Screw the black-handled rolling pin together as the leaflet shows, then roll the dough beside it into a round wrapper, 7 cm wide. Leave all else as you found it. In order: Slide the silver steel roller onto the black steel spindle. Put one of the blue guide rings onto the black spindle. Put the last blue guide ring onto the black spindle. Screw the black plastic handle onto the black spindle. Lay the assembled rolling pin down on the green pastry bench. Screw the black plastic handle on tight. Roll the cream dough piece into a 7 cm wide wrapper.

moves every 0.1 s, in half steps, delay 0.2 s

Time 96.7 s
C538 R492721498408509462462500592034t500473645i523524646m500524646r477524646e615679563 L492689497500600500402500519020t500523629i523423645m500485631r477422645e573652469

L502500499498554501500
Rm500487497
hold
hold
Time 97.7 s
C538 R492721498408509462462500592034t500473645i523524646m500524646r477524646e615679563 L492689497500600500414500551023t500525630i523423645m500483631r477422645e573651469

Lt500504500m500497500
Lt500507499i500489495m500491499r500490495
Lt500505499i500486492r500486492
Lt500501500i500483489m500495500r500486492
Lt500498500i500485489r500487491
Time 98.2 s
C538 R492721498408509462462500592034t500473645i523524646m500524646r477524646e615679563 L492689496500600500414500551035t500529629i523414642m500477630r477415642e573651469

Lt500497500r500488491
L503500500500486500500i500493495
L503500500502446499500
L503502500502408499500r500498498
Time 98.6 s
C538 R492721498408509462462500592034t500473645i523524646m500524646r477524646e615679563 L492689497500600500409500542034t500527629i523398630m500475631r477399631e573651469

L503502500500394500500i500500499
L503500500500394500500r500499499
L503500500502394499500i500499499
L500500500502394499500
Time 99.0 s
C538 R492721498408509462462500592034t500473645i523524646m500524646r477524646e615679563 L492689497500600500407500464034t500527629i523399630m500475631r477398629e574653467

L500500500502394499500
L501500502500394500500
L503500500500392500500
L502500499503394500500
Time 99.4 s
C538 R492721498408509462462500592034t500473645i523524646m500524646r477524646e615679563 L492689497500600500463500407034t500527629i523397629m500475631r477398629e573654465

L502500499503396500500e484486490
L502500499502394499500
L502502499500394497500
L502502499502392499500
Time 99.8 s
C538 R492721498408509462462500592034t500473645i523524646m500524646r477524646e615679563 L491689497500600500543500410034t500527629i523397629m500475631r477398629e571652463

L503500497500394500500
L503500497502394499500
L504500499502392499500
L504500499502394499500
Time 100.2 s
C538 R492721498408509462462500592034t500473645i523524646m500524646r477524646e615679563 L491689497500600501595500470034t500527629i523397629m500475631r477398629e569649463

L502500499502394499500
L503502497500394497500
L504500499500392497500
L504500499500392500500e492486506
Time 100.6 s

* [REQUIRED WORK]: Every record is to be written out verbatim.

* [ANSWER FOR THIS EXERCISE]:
Screw the black-handled rolling pin together as the leaflet shows, then roll the dough beside it into a round wrapper, 7 cm wide. Leave all else as you found it. In order: Slide the silver steel roller onto the black steel spindle. Put one of the blue guide rings onto the black spindle. Put the last blue guide ring onto the black spindle. Screw the black plastic handle onto the black spindle. Lay the assembled rolling pin down on the green pastry bench. Screw the black plastic handle on tight. Roll the cream dough piece into a 7 cm wide wrapper.

moves every 0.1 s, in half steps, delay 0.2 s

Time 96.7 s
C538 R492721498408509462462500592034t500473645i523524646m500524646r477524646e615679563 L492689497500600500402500519020t500523629i523423645m500485631r477422645e573652469

L502500499498554501500
Rm500487497
hold
hold
Time 97.7 s
C538 R492721498408509462462500592034t500473645i523524646m500524646r477524646e615679563 L492689497500600500414500551023t500525630i523423645m500483631r477422645e573651469

Lt500504500m500497500
Lt500507499i500489495m500491499r500490495
Lt500505499i500486492r500486492
Lt500501500i500483489m500495500r500486492
Lt500498500i500485489r500487491
Time 98.2 s
C538 R492721498408509462462500592034t500473645i523524646m500524646r477524646e615679563 L492689496500600500414500551035t500529629i523414642m500477630r477415642e573651469

Lt500497500r500488491
L503500500500486500500i500493495
L503500500502446499500
L503502500502408499500r500498498
Time 98.6 s
C538 R492721498408509462462500592034t500473645i523524646m500524646r477524646e615679563 L492689497500600500409500542034t500527629i523398630m500475631r477399631e573651469

L503502500500394500500i500500499
L503500500500394500500r500499499
L503500500502394499500i500499499
L500500500502394499500
Time 99.0 s
C538 R492721498408509462462500592034t500473645i523524646m500524646r477524646e615679563 L492689497500600500407500464034t500527629i523399630m500475631r477398629e574653467

L500500500502394499500
L501500502500394500500
L503500500500392500500
L502500499503394500500
Time 99.4 s
C538 R492721498408509462462500592034t500473645i523524646m500524646r477524646e615679563 L492689497500600500463500407034t500527629i523397629m500475631r477398629e573654465

L502500499503396500500e484486490
L502500499502394499500
L502502499500394497500
L502502499502392499500
Time 99.8 s
C538 R492721498408509462462500592034t500473645i523524646m500524646r477524646e615679563 L491689497500600500543500410034t500527629i523397629m500475631r477398629e571652463

L503500497500394500500
L503500497502394499500
L504500499502392499500
L504500499502394499500
Time 100.2 s
C538 R492721498408509462462500592034t500473645i523524646m500524646r477524646e615679563 L491689497500600501595500470034t500527629i523397629m500475631r477398629e569649463

L502500499502394499500
L503502497500394497500
L504500499500392497500
L504500499500392500500e492486506
Time 100.6 s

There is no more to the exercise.